На грани жизни и смерти - страница 12

стр.

И вы и другие называете меня оптимистом, но врач не может и не должен быть иным. Я часто говорю безнадежному слепому: «Ждите, надейтесь, наука стремительно движется вперед; то, что сегодня вне наших сил, завтра легко станет возможным… Следите за ходом научных идей, не теряйте связи со мной». И возможно и невозможно – таков наш символ веры. Когда армия Наполеона вознамерилась осадить Британские острова, первый лорд адмиралтейства Великобритании Сент-Винсент сказал: «Я не говорю, что французы не высадятся, я только утверждаю, что они не могут прибыть к нам по воде…»

Довольно об этом, вернемся к пересадке роговицы. Не скрою, мой друг, я занялся трудным делом. Порой в самом деле бывало подумаешь: а что, если хлынет народ, нагрянет и спросит ответа? Посулил, не отказывайся, изволь теперь помогай. Опять-таки не слепцов я страшился, а мысли – где я раздобуду для них роговиц? Их нет у меня, и дсстать невозможно. Часто ли мы удаляем глаза с нормальной роговой оболочкой? А случится, приходится из одной здоровой выкраивать два трансплантата – двух больных обслужить. Просил врачей присылать мне глаза с прозрачной роговицей. «Вам они не нужны, – говорил я им, – вы бросите их в банку с формалином, а я ими людей воскрешу, верну им свободу и солнце». Ничего из этого не вышло, и все потому, что у многих из нас холодное сердце, ни жара, ни пламени в нем. Не будем греха таить, все страшатся новизны. Не легко понять новую идею, полюбить и сродниться с ней, как со своей… Я предугадываю ваше возражение, вы скажете то же самое, что говорят мне мои добрые и недобрые друзья: «Неспокойный вы человек, Владимир Петрович! Вы слишком горячи. Вам волнения нужны, без них вы что рыба без воды». Неверно! Чепуха! Я рад минуте покоя, как жаждущий – глотку воды. Судьи, в чьей власти свобода и неволя, жизнь и смерть, не знают в этом мире покоя…
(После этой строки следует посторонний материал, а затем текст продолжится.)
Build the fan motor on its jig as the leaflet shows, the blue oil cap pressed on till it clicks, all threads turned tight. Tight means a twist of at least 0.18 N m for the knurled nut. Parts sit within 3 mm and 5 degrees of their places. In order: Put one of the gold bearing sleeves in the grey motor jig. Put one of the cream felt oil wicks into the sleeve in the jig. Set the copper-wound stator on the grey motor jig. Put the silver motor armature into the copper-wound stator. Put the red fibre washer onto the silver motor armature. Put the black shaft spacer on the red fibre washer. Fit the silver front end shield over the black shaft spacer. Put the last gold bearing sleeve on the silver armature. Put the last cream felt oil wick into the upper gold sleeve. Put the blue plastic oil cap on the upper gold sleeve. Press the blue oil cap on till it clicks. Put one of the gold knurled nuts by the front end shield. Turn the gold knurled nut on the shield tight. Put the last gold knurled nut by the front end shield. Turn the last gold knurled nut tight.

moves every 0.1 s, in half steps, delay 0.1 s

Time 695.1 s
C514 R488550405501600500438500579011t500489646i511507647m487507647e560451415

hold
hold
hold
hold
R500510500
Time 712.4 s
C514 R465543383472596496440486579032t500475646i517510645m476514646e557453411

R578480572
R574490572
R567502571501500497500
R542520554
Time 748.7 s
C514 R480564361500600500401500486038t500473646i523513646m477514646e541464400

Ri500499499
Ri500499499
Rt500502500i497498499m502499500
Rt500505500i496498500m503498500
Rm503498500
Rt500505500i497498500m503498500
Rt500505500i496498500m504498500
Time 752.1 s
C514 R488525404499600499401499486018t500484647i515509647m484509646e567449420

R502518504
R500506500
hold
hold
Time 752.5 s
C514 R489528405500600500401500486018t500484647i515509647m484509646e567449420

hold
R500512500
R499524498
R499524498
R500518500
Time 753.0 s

Не гадайте, мой друг, насчет меня, не прислушивайтесь к досужим суждениям. Ни беспричинное беспокойство, ни любовь к испытаниям мою страсть не питают. Порожденная клиникой, она есть выражение моей заинтересованности в судьбе человеческой жизни. Ничто другое не может ни глубоко взволновать меня, ни сделать счастливым, ни несчастным. Эта страсть не дает мне поддаться силе привычки, обрести в своей работе покой. Я все еще волнуюсь перед операцией и нередко провожу ночь без сна. Взволнованный мыслью о предстоящем, я сосредоточен и не склонен в тот день о чем-либо другом говорить. Мне хочется видеть торжественные лица, строгие движения людей. Я включаю метроном, чтобы ритм его ударов настроил моих помощников на строгий, размеренный лад.
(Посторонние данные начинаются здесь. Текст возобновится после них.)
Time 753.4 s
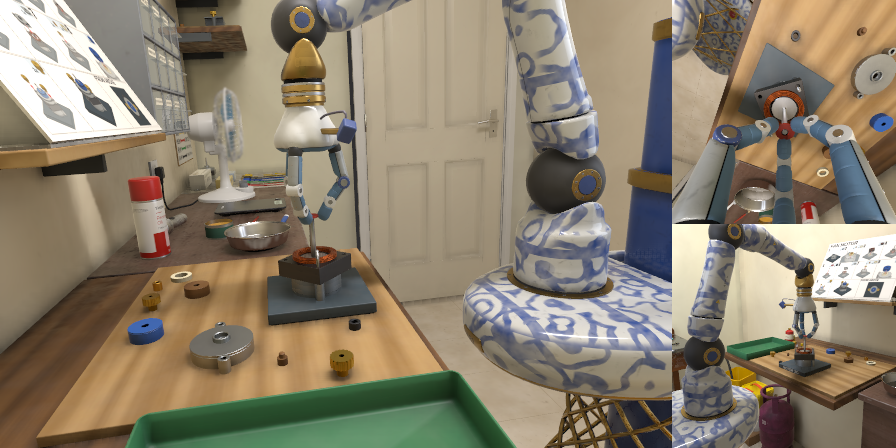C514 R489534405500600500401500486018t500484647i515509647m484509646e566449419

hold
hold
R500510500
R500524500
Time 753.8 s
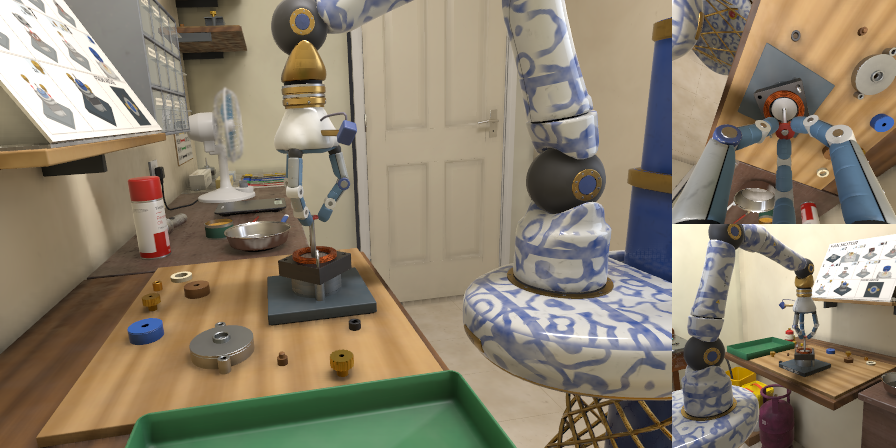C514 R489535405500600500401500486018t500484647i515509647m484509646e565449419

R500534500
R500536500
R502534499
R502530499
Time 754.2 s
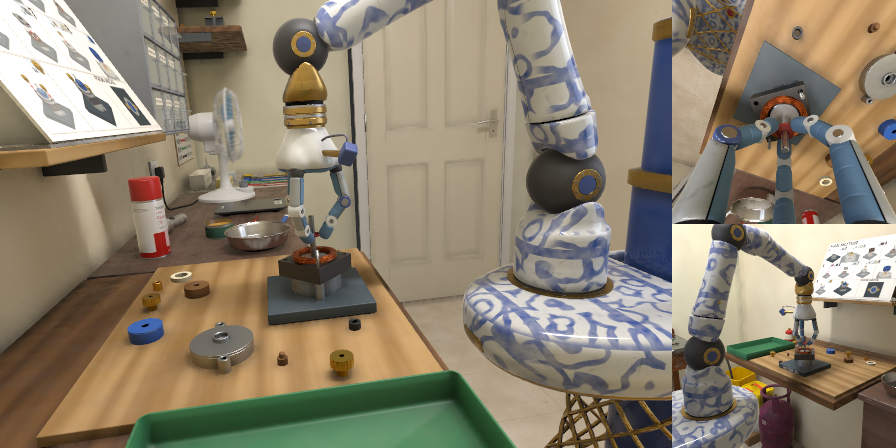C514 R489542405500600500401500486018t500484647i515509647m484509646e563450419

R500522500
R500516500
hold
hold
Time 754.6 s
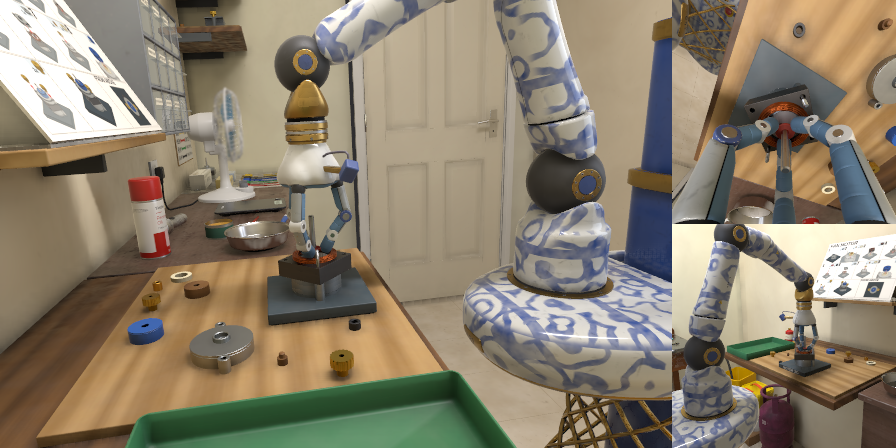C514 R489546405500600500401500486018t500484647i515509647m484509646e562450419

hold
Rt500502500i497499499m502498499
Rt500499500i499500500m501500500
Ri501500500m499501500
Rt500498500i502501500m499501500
Вообразите себя в моем положении. Кругом стоит стон, все ждут дел и чудес от меня, а я им говорю: «Вам можно было вернуть утраченное зрение, но у меня нет роговиц. Я подобен художнику без кисти, красок и холста».

Предсказания сбылись, больные действительно стали ко мне валом валить. Некоторые являлись с провожатыми, другие одни, прибывали из Сибири, с Кавказа, с Дона. Приехал однажды врач и привез на операцию двоих.

– Что это значит? – спрашиваю я его неприветливо. – Вместо того чтобы удерживать от поездки больных, вы сами их привозите. Тут месяцами дожидаются очереди, не думаете ли вы, что я для вас допущу исключение!

– Мы подождем, – терпеливо отвечает приезжий.

– Как бы вы не заждались!

– Что поделаешь, – пожимает он плечами. – Уж очень мне хотелось больную спасти… Тяжело переносить чужие страдания.

– Только больную? – не унимался я. – А больного вы готовы бросить? У меня нет роговиц, я не знаю, когда они будут.

– Я это учел, – подхватил он, – и привез вам двоих: одному необходимо удалить глаз, а другому пересадить его роговицу.

– И превосходно, – обрадовался я, – значит, есть еще люди, чье сердце не знает покоя.

Приезжает ко мне мать с девочкой лет девяти. Ребенок ослеп в результате перенесенной дифтерии. Один глаз совершенно разрушен, и на другом бельмо. Я с тревогой жду просьб и молений, обид и посулов, – чего не сделает мать для спасения ребенка! Мое сердце окаменело от горя, но не очерствело. Я подыскиваю слова утешения, готов успокоить ее, однако женщина почему-то спокойна. Она расспрашивает о пересадке, о технике дела, о самочувствии больного после операции. Мне хочется ее остановить, сказать, что наш разговор бесполезен, я не смогу оперировать девочку, но, подавленный ее спокойствием, молчу.